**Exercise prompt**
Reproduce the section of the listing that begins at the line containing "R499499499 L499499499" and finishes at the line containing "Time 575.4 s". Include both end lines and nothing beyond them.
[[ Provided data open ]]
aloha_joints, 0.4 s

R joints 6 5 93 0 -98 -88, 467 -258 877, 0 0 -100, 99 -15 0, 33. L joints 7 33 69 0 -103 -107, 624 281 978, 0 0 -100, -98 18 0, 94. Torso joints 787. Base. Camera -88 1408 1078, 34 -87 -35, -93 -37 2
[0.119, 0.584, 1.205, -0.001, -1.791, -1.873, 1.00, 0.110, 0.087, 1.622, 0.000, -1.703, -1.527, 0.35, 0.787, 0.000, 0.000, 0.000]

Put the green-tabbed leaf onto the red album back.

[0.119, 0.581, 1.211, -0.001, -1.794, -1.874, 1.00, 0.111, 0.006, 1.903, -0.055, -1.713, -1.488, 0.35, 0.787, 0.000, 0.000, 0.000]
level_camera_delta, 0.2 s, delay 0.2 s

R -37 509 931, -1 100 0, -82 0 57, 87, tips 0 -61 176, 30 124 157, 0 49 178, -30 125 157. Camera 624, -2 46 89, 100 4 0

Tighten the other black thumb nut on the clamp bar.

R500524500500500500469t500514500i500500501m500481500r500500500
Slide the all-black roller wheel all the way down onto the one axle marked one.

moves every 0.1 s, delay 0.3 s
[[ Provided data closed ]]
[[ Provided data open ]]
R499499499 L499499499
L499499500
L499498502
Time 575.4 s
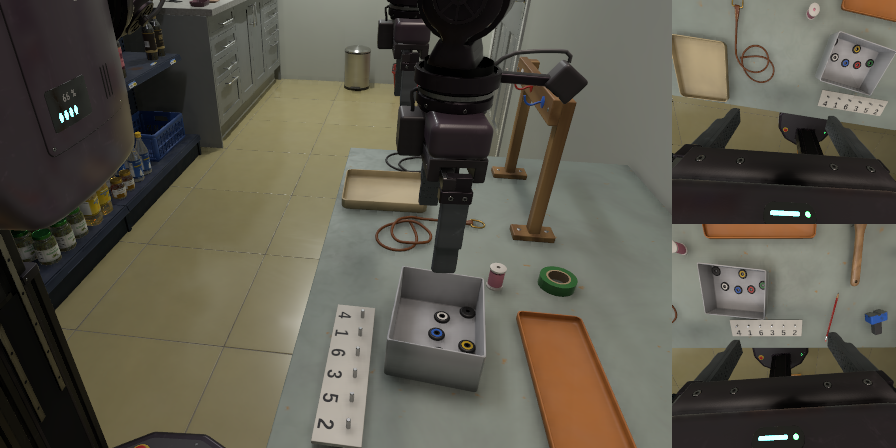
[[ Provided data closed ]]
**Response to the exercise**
R499499499 L499499499
L499499500
L499498502
Time 575.4 s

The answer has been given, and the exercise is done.